We therefore see it as a positive trend that the FDA’s primary jurisdiction has taken hold in litigation involving allegedly misleading food labeling. Citing the Ninth Circuit’s opinion in Pom Wonderful LLC v. Coca-Cola Co., 679 F.3d 1170 (9th Cir. 2012) (on which we have written here, here, and here), the district court in Watkins observed that the Ninth Circuit had declined to rule on whether food labeling was misleading because the “it was within the FDA’s authority to regulate food labels for misleading information” and taking jurisdiction over the case “would risk undercutting the FDA’s expert judgments and authority.” Id. at *9. A key part of the Ninth Circuit’s reasoning in Pom Wonderful was that the FDA had not addressed the precise labeling issue presented. As a result, the Ninth Circuit was deferring not to an agency decision already made, but rather to an agency’s prerogative to take have the first say over issues within its regulatory bailiwick. Id.
Following the Ninth Circuit’s deference to the FDA in Pom Wonderful, courts have found it inappropriate to “decide an issue committed to the FDA’s expertise without a clear indication of how the FDA would view the issue.” A recurring example of such a situation is “where the FDA has yet to speak on whether a particular label of claim on a consumer product is unlawful or misleading.”
Id. at **9-10 (citations omitted).
As it turns out, the FDA had yet to consider whether the claim “ZERO IMPACT” could be misleading about a product’s nutritional content.
There is no FDA rule on how “ZERO IMPACT,” or even the word “impact” alone, can or should be used.
Id. at **11-12.
There are rules on “zero calorie,” “zero sodium,” and “zero fat,” but the district court found no useful analogy from those rules to the treatment of “ZERO IMPACT.” The court thus held that
“[w]ithout guidance about the context in which the FDA would find the claim ‘ZERO IMPACT’ to be permissible, any determination on whether the term is misleading risks ‘undermining through private litigation, the FDA’s considered judgments.
Id. at **11-12.
We will repeat part of the last sentence because we believe
it encapsulates an important point:
“[A]ny determination on whether the term is misleading risks ‘undermining through private litigation, the FDA’s considered judgment.”
Id.
We have that thought when we are defending against prescription drug cases alleging inadequate warnings, which uniformly second guess prescribing information with the FDA’s stamp of approval, often after considerable and lengthy consideration.
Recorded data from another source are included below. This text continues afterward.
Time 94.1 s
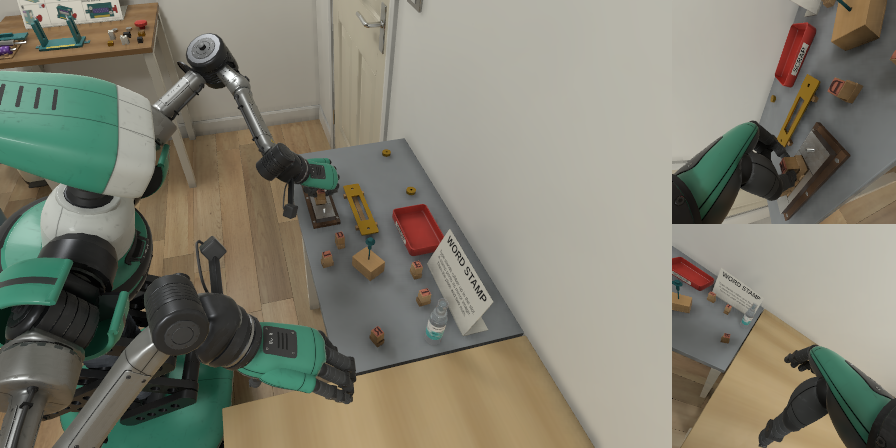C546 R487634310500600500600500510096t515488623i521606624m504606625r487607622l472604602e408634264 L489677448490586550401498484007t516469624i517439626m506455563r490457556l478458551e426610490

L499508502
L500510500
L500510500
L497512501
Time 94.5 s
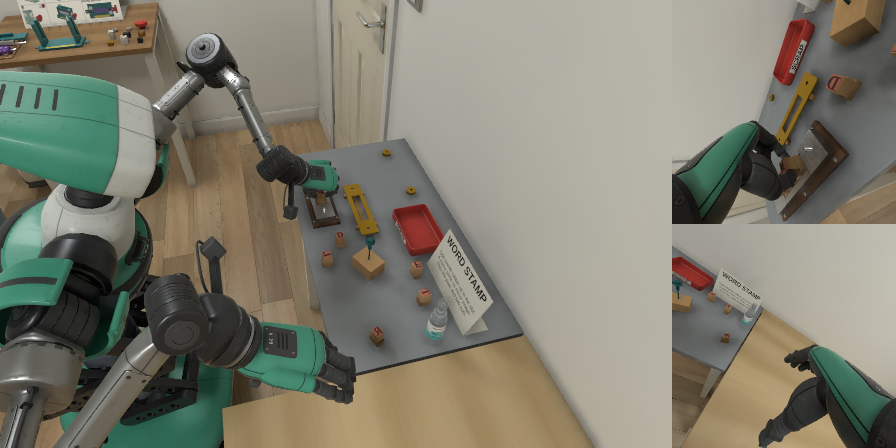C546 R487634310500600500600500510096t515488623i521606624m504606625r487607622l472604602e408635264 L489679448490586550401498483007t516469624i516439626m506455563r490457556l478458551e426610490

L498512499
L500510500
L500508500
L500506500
Having found that the FDA had primary jurisdiction, the district court in Watkins could have either stayed the action or dismissed it outright.
The district court chose the latter, without prejudice, reasoning that the plaintiff had abundant time to re-file his case if the FDA were to provide guidance on the use of the “ZERO IMPACT” claim. It could be that the facts of the case made it easier for the district court to enter a dismissal rather than a stay, as it seems to us that this is an action that should not have been filed in the first place.